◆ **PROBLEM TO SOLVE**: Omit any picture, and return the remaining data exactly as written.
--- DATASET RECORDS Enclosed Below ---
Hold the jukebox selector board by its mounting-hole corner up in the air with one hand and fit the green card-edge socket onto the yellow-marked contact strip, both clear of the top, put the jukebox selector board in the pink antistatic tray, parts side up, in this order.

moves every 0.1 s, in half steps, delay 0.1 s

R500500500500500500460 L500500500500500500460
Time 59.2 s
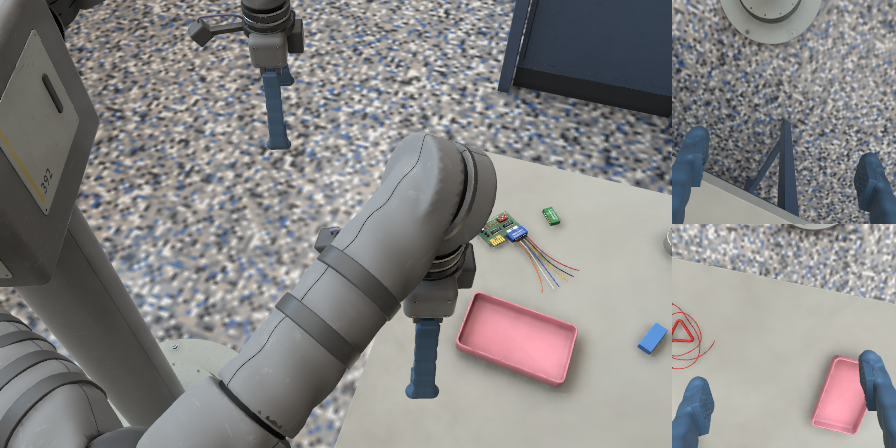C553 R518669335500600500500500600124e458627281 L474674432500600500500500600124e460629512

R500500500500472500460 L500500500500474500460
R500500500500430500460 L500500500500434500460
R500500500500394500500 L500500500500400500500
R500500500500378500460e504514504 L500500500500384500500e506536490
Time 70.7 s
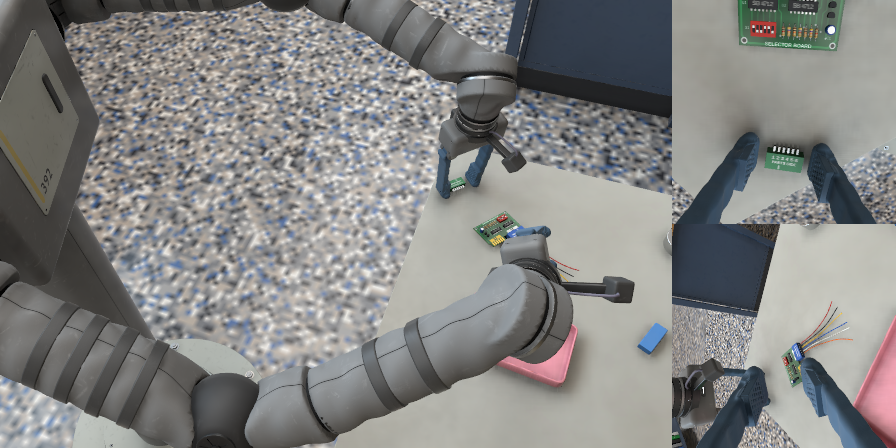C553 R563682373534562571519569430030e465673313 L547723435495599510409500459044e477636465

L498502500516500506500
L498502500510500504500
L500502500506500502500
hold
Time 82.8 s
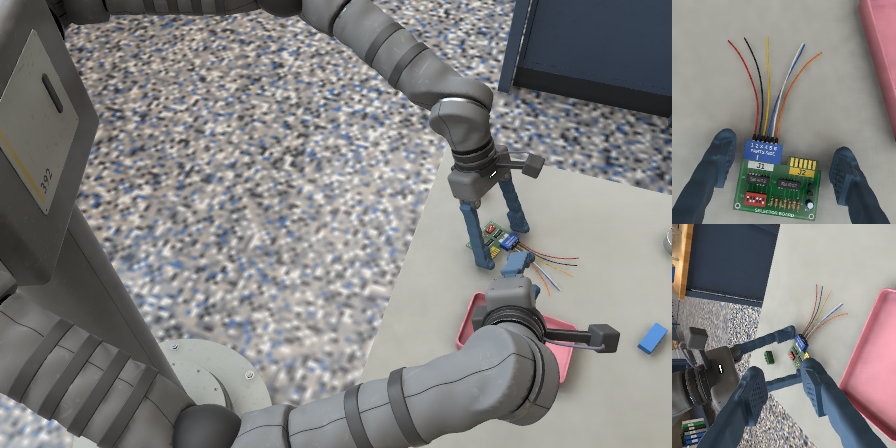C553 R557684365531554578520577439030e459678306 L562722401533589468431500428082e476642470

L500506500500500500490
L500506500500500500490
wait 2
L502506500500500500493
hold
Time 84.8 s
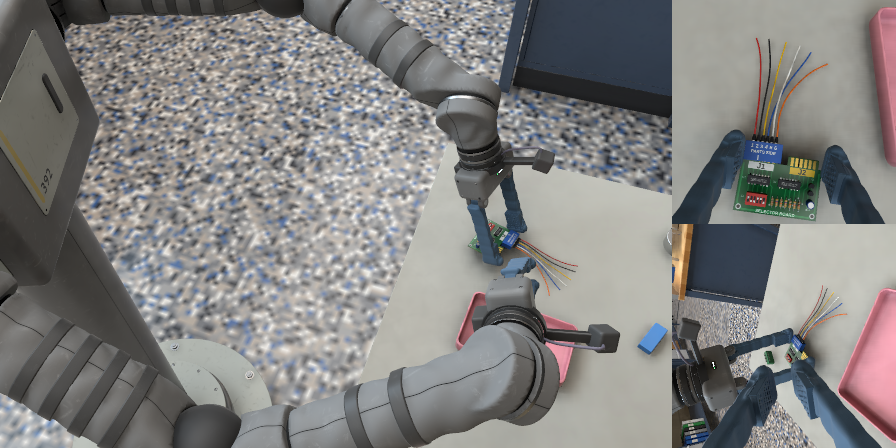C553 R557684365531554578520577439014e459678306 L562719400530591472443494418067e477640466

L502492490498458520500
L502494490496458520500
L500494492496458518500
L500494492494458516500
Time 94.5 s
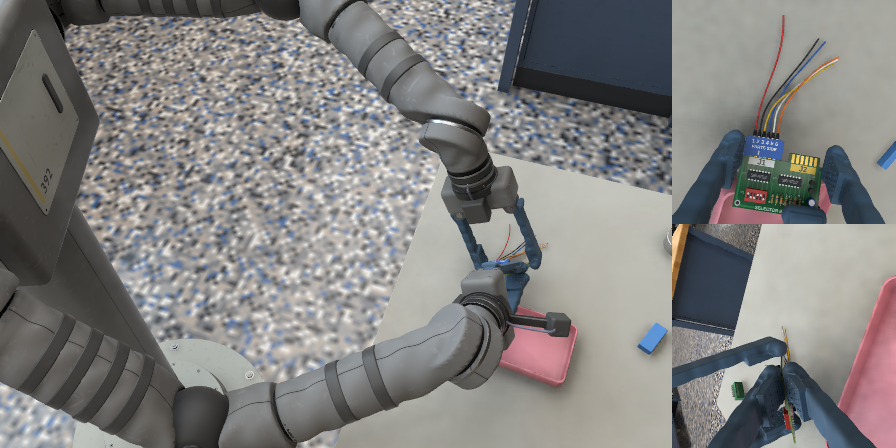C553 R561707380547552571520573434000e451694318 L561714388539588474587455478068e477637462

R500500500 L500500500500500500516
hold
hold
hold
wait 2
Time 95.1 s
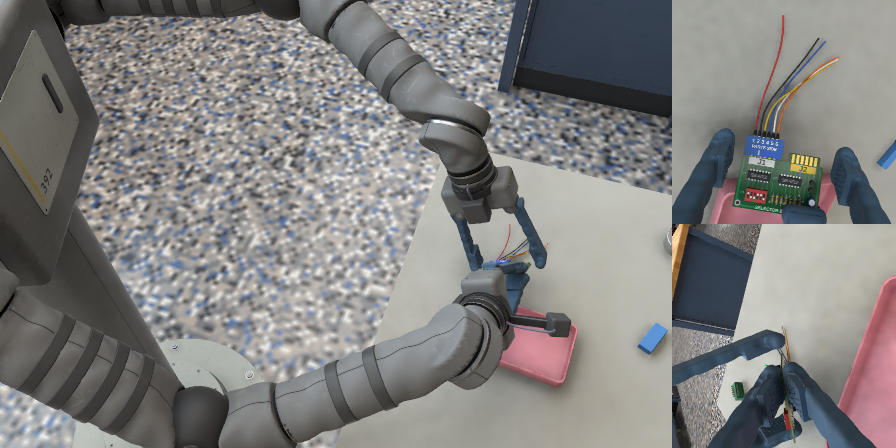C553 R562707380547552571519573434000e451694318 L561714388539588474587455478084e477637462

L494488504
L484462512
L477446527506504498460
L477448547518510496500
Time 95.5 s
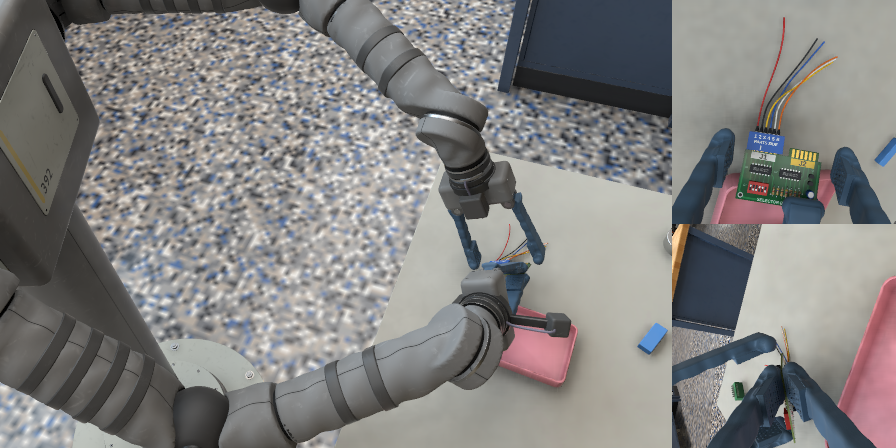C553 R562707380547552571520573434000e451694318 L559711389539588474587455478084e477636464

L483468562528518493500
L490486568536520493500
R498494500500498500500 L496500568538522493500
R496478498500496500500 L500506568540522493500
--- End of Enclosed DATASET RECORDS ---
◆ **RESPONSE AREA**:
Hold the jukebox selector board by its mounting-hole corner up in the air with one hand and fit the green card-edge socket onto the yellow-marked contact strip, both clear of the top, put the jukebox selector board in the pink antistatic tray, parts side up, in this order.

moves every 0.1 s, in half steps, delay 0.1 s

R500500500500500500460 L500500500500500500460
Time 59.2 s
C553 R518669335500600500500500600124e458627281 L474674432500600500500500600124e460629512

R500500500500472500460 L500500500500474500460
R500500500500430500460 L500500500500434500460
R500500500500394500500 L500500500500400500500
R500500500500378500460e504514504 L500500500500384500500e506536490
Time 70.7 s
C553 R563682373534562571519569430030e465673313 L547723435495599510409500459044e477636465

L498502500516500506500
L498502500510500504500
L500502500506500502500
hold
Time 82.8 s
C553 R557684365531554578520577439030e459678306 L562722401533589468431500428082e476642470

L500506500500500500490
L500506500500500500490
wait 2
L502506500500500500493
hold
Time 84.8 s
C553 R557684365531554578520577439014e459678306 L562719400530591472443494418067e477640466

L502492490498458520500
L502494490496458520500
L500494492496458518500
L500494492494458516500
Time 94.5 s
C553 R561707380547552571520573434000e451694318 L561714388539588474587455478068e477637462

R500500500 L500500500500500500516
hold
hold
hold
wait 2
Time 95.1 s
C553 R562707380547552571519573434000e451694318 L561714388539588474587455478084e477637462

L494488504
L484462512
L477446527506504498460
L477448547518510496500
Time 95.5 s
C553 R562707380547552571520573434000e451694318 L559711389539588474587455478084e477636464

L483468562528518493500
L490486568536520493500
R498494500500498500500 L496500568538522493500
R496478498500496500500 L500506568540522493500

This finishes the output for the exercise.